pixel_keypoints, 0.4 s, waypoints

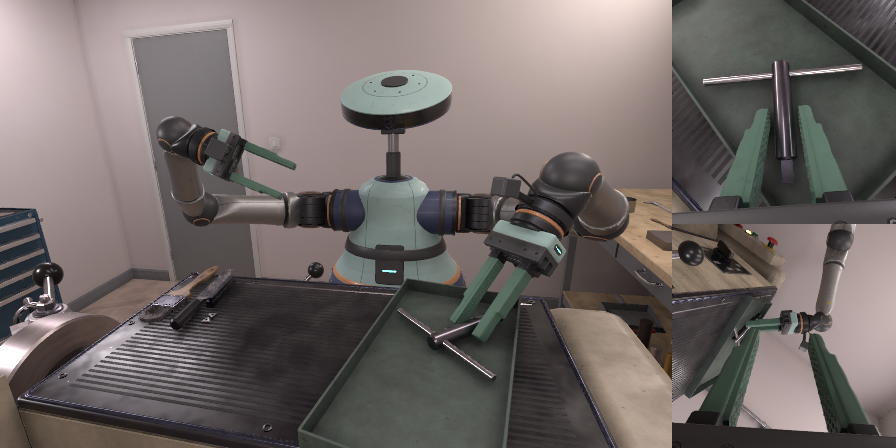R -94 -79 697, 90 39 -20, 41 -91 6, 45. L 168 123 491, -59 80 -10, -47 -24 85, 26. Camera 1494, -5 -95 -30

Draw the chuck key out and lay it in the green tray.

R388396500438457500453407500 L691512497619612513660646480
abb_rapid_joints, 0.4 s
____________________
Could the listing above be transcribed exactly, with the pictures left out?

pixel_keypoints, 0.4 s, waypoints

R -94 -79 697, 90 39 -20, 41 -91 6, 45. L 168 123 491, -59 80 -10, -47 -24 85, 26. Camera 1494, -5 -95 -30

Draw the chuck key out and lay it in the green tray.

R388396500438457500453407500 L691512497619612513660646480
abb_rapid_joints, 0.4 s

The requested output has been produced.